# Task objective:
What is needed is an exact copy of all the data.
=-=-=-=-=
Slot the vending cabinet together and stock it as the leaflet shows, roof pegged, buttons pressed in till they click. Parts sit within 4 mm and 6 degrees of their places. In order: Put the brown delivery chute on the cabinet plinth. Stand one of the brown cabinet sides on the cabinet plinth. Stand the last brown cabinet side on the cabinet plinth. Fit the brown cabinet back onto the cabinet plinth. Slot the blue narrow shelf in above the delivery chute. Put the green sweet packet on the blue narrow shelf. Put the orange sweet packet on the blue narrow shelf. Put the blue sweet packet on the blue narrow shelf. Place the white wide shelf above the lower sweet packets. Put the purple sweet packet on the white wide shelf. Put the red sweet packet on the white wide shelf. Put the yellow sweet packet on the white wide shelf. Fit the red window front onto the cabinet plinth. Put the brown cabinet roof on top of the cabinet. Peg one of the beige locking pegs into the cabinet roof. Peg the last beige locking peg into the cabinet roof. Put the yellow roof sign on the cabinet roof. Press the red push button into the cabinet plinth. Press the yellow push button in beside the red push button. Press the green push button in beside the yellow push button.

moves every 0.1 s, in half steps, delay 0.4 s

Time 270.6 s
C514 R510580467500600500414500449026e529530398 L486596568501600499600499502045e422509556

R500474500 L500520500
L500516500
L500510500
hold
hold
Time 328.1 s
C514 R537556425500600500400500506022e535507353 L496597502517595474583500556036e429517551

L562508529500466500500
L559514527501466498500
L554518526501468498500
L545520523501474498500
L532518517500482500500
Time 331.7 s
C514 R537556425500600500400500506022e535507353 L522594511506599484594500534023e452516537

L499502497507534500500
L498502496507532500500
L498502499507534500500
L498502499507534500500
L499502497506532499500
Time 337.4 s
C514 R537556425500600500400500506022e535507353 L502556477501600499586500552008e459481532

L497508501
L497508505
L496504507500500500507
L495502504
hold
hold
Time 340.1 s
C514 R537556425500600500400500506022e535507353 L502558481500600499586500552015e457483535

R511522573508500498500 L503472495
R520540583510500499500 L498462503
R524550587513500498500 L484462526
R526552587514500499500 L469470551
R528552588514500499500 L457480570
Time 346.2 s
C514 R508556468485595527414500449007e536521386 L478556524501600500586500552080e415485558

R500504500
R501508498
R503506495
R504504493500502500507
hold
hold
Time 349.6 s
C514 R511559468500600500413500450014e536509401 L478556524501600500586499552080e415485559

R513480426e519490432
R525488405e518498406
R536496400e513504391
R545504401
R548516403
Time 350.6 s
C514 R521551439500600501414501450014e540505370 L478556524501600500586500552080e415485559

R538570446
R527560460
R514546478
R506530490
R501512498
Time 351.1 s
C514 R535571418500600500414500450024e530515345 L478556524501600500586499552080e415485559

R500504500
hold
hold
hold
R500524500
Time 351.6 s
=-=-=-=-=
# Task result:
Slot the vending cabinet together and stock it as the leaflet shows, roof pegged, buttons pressed in till they click. Parts sit within 4 mm and 6 degrees of their places. In order: Put the brown delivery chute on the cabinet plinth. Stand one of the brown cabinet sides on the cabinet plinth. Stand the last brown cabinet side on the cabinet plinth. Fit the brown cabinet back onto the cabinet plinth. Slot the blue narrow shelf in above the delivery chute. Put the green sweet packet on the blue narrow shelf. Put the orange sweet packet on the blue narrow shelf. Put the blue sweet packet on the blue narrow shelf. Place the white wide shelf above the lower sweet packets. Put the purple sweet packet on the white wide shelf. Put the red sweet packet on the white wide shelf. Put the yellow sweet packet on the white wide shelf. Fit the red window front onto the cabinet plinth. Put the brown cabinet roof on top of the cabinet. Peg one of the beige locking pegs into the cabinet roof. Peg the last beige locking peg into the cabinet roof. Put the yellow roof sign on the cabinet roof. Press the red push button into the cabinet plinth. Press the yellow push button in beside the red push button. Press the green push button in beside the yellow push button.

moves every 0.1 s, in half steps, delay 0.4 s

Time 270.6 s
C514 R510580467500600500414500449026e529530398 L486596568501600499600499502045e422509556

R500474500 L500520500
L500516500
L500510500
hold
hold
Time 328.1 s
C514 R537556425500600500400500506022e535507353 L496597502517595474583500556036e429517551

L562508529500466500500
L559514527501466498500
L554518526501468498500
L545520523501474498500
L532518517500482500500
Time 331.7 s
C514 R537556425500600500400500506022e535507353 L522594511506599484594500534023e452516537

L499502497507534500500
L498502496507532500500
L498502499507534500500
L498502499507534500500
L499502497506532499500
Time 337.4 s
C514 R537556425500600500400500506022e535507353 L502556477501600499586500552008e459481532

L497508501
L497508505
L496504507500500500507
L495502504
hold
hold
Time 340.1 s
C514 R537556425500600500400500506022e535507353 L502558481500600499586500552015e457483535

R511522573508500498500 L503472495
R520540583510500499500 L498462503
R524550587513500498500 L484462526
R526552587514500499500 L469470551
R528552588514500499500 L457480570
Time 346.2 s
C514 R508556468485595527414500449007e536521386 L478556524501600500586500552080e415485558

R500504500
R501508498
R503506495
R504504493500502500507
hold
hold
Time 349.6 s
C514 R511559468500600500413500450014e536509401 L478556524501600500586499552080e415485559

R513480426e519490432
R525488405e518498406
R536496400e513504391
R545504401
R548516403
Time 350.6 s
C514 R521551439500600501414501450014e540505370 L478556524501600500586500552080e415485559

R538570446
R527560460
R514546478
R506530490
R501512498
Time 351.1 s
C514 R535571418500600500414500450024e530515345 L478556524501600500586499552080e415485559

R500504500
hold
hold
hold
R500524500
Time 351.6 s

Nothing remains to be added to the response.